Sekarang lihat perak, ia memiliki elastisitas yang lebih tinggi dibandingkan emas, karena merupakan resonansi ganda dari sifat finansial + sifat industri, serta katalis dari tren short squeeze. Di sisi finansial, ia mengikuti emas dalam menikmati bonus dari penurunan suku bunga dan hedging, spekulasi dana berjangka semakin meningkat; di sisi industri, kekurangan pasokan yang berkelanjutan selama 5 tahun hanya akan meluas pada tahun 2026, permintaan untuk energi surya, pusat komputasi AI, dan kendaraan energi baru meledak, tetapi sisi pasokan terus dibatasi oleh pengurangan produksi di Peru dan Chili, serta kekurangan perak daur ulang, kekurangan pasokan fisik sudah terbukti â harga terbalik, suku bunga sewa melonjak, dan kekurangan kontrak yang dapat diserahkan di COMEX sangat serius, skenario di mana posisi panjang memaksa posisi pendek untuk menutup posisi di level tinggi akan terus berlanjut, lonjakan 1 Januari yang jauh melampaui emas bukanlah kebetulan, melainkan hasil logis dari ketidakseimbangan pasokan dan permintaan. Meskipun fluktuasi perak sangat besar, dengan rata-rata harian 5-6%, selama permintaan industri tidak menurun dan kekurangan pasokan fisik tidak teratasi, logika short squeeze tidak akan dengan mudah berakhir, bahkan jika ada penyesuaian jangka pendek, ruang untuk kenaikan jangka panjang tetap menjanjikan.
Banyak orang takut "membeli di puncak", tetapi "puncak" logam mulia didukung oleh fundamental, bukan gelembung. Tingginya harga emas adalah hasil dari siklus penurunan suku bunga + pembelian emas oleh bank sentral + permintaan untuk hedging; tingginya harga perak adalah akibat dari kebutuhan industri yang mendesak + kekurangan pasokan + ketidaksesuaian pasokan dan permintaan yang dipicu oleh short squeeze. Secara historis, pasar bullish logam mulia tidak pernah terjadi secara instan, tetapi terus mencapai puncak baru di tengah keraguan, variabel kunci di tahun 2026 â ritme penurunan suku bunga Federal Reserve, konflik geopolitik, dan permintaan industri perak, semuanya bergerak ke arah yang menguntungkan logam mulia, bahkan jika ada penyesuaian di tengah jalan, itu adalah kesempatan untuk berinvestasi, bukan sinyal untuk keluar.
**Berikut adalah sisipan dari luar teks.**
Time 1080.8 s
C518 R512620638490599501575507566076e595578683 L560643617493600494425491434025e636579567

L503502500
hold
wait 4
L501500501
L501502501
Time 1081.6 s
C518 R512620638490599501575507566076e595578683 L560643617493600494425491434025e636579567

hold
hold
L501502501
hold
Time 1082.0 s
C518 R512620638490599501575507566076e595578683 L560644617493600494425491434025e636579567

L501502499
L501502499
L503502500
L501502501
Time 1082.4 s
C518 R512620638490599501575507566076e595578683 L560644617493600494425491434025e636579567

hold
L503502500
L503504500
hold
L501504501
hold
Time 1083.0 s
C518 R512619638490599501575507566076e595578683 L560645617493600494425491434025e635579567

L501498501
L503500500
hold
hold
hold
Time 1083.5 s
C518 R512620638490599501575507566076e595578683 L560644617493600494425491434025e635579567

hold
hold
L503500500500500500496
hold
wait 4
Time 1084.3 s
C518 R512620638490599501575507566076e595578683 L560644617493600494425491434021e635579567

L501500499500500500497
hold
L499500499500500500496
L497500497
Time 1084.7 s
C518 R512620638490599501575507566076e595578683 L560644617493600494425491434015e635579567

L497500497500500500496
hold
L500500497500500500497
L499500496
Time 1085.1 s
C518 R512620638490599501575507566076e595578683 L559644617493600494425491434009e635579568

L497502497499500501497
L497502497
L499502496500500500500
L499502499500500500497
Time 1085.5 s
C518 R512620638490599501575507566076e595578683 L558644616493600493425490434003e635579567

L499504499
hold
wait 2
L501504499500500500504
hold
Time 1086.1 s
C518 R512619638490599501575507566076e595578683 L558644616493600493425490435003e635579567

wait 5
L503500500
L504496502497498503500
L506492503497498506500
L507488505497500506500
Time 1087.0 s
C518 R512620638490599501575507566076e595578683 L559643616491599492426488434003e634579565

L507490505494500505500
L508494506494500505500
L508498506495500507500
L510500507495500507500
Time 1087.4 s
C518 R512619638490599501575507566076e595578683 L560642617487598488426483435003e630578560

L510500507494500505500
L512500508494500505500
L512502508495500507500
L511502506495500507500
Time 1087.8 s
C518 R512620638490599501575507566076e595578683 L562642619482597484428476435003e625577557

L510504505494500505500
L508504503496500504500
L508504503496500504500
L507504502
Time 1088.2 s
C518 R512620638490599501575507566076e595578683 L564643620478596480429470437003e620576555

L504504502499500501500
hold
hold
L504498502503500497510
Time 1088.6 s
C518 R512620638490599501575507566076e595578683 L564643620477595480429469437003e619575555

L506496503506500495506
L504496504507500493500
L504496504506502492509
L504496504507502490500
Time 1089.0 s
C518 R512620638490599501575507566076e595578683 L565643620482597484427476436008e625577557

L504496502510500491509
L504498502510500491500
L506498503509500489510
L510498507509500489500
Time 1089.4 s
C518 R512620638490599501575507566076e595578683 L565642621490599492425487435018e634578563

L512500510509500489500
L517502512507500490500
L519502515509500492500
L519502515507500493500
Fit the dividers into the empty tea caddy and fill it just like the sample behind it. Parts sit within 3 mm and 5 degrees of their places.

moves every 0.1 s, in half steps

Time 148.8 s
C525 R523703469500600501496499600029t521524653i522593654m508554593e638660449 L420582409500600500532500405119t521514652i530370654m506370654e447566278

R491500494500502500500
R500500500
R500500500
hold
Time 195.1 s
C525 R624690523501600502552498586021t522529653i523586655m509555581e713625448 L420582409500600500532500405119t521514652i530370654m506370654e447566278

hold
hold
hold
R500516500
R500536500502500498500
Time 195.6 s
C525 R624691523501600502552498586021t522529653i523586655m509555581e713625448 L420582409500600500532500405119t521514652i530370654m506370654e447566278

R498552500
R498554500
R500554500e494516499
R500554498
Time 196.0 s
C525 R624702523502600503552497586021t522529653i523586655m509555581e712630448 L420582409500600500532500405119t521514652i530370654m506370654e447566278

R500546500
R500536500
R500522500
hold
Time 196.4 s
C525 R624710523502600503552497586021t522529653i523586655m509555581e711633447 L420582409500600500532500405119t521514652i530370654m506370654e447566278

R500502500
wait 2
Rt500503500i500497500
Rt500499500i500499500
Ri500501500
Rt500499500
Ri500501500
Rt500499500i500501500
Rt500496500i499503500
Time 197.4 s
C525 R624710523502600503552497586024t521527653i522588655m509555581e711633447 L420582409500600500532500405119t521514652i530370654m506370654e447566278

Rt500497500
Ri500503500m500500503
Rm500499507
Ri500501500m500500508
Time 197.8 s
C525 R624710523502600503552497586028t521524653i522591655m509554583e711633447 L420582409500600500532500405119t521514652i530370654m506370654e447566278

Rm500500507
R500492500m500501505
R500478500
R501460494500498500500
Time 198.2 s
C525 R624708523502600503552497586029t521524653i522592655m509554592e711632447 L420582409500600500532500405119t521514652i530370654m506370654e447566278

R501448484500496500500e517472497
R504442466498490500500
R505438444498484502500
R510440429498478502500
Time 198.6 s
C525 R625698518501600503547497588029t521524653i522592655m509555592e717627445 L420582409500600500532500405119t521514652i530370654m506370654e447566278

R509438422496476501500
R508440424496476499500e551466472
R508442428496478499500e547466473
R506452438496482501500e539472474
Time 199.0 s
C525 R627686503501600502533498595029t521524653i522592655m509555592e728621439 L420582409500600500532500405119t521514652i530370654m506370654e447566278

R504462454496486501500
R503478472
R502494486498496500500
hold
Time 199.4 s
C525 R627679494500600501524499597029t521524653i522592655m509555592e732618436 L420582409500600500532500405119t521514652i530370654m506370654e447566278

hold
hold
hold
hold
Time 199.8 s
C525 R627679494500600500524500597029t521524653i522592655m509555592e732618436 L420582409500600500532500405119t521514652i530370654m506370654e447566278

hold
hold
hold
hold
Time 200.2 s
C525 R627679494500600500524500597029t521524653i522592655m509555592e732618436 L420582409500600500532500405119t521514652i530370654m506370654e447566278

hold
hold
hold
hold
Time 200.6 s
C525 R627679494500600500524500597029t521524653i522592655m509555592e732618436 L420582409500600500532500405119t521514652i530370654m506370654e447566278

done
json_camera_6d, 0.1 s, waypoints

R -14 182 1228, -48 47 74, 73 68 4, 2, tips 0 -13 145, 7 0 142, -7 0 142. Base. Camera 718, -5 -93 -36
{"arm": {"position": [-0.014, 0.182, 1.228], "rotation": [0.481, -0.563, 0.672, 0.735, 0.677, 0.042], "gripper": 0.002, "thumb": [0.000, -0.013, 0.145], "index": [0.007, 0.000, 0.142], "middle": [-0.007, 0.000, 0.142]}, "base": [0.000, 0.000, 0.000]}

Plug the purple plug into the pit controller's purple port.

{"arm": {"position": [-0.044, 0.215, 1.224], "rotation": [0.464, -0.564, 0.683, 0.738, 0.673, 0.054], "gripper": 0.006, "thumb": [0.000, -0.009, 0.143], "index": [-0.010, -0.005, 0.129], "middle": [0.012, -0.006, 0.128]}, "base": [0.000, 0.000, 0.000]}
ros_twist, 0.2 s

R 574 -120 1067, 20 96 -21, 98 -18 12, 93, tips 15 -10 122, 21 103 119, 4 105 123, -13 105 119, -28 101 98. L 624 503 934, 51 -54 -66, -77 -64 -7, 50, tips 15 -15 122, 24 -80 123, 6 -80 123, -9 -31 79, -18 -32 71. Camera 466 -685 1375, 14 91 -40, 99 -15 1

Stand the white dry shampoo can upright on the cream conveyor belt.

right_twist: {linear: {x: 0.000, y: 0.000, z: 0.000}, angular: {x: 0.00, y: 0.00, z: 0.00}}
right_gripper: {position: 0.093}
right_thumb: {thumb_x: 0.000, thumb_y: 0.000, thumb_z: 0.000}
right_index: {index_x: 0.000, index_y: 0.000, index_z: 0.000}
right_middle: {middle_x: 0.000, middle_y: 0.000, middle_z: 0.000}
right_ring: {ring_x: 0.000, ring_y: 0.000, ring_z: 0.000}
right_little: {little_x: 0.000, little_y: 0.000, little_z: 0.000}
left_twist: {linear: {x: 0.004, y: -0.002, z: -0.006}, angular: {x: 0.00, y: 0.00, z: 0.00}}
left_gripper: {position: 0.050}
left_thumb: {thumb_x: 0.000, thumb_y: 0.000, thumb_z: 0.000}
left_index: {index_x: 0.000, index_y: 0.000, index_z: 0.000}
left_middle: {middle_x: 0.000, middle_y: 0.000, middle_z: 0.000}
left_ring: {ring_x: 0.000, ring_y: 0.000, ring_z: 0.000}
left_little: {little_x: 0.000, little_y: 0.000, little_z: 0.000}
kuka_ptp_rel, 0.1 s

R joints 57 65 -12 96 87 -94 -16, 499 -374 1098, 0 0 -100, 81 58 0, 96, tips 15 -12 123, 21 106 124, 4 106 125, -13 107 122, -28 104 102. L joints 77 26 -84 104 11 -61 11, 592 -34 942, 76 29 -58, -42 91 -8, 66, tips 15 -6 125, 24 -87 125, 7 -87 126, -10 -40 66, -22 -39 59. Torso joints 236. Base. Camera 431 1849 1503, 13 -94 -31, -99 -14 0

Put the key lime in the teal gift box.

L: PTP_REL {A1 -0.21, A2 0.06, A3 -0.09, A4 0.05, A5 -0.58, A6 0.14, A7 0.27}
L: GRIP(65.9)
Secara operasional, emas cocok untuk berinvestasi pada saat harga rendah dan dipegang dalam jangka panjang, dengan pengendalian posisi yang ketat tanpa mengejar harga tinggi; perak tidak disarankan untuk investor biasa yang terlibat dalam perdagangan jangka pendek, sebaiknya menunggu suasana pasar mereda dan harga kembali stabil sebelum masuk, lebih aman, para pemain jangka pendek harus menetapkan stop loss yang ketat, waspadai fluktuasi setelah emosi pasar berkurang, namun dalam jangka panjang, selama logika inti tidak berubah, pasar bullish logam mulia belum berakhir.